<210>Et, sur tous ses défauts rigide et vigilante,
Dompte des passions la révolte naissante.
Le sage est doux, humain, sensible et généreux,
Il connaît des mortels l'égarement affreux;
Pour eux juge indulgent, il est pour lui sévère.
L'absinthe à votre goût est âpre et trop amère?
Vos cris sont vains, son suc n'en est point radouci :
Tolérez les méchants, puisqu'ils sont faits ainsi.

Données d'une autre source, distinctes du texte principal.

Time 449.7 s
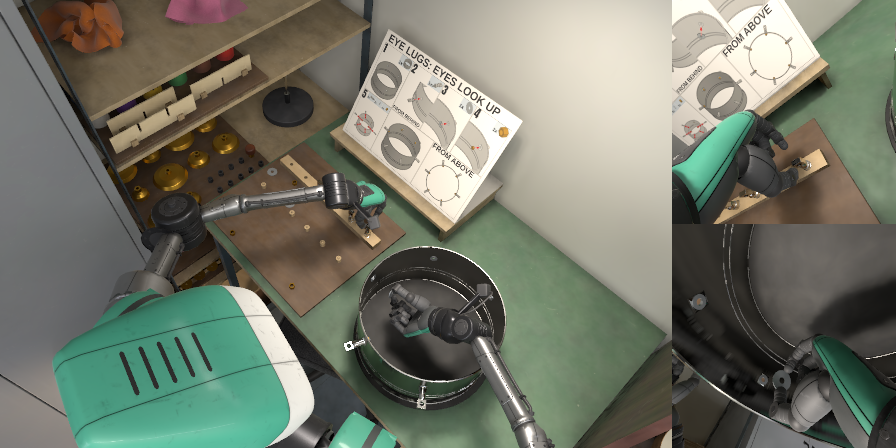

Qu'importe si la main d'un ingrat, d'un perfide,
Ose attenter sur vous; le prendrez-vous pour guide?
Son crime et sa noirceur vous le font détester,
Mais votre emportement est près de l'imiter.
Songez qu'en votre cœur le ciel mit la clémence
Pour surmonter la haine et pardonner l'offense;
Cette aimable vertu, sans fruit pour vos amis,
Ne peut briller en vous qu'envers vos ennemis,
Qu'envers des scélérats, des traîtres, des parjures.
Certain passant, dit-on, éclatant en injures,
Étendu sur le bord du plus clair des ruisseaux,
De fange et de limon voulut souiller les eaux;
Mais son paisible cours, en poursuivant sa pente,
Augmenta la clarté de son eau transparente.
Varus au désespoir paraît s'abandonner;
D'où provient sa douleur? Il faut l'examiner :
La gloire le possède, il s'emporte, il s'enflamme
De ce qu'un inconnu dans ses discours le blâme.
Ami, sois en repos, écoute la raison;
Sois docile à sa voix et souple à sa leçon.
Quel est l'objet fâcheux dont l'aspect te dérange?
Quels sont ces vains propos de blâme ou de louange?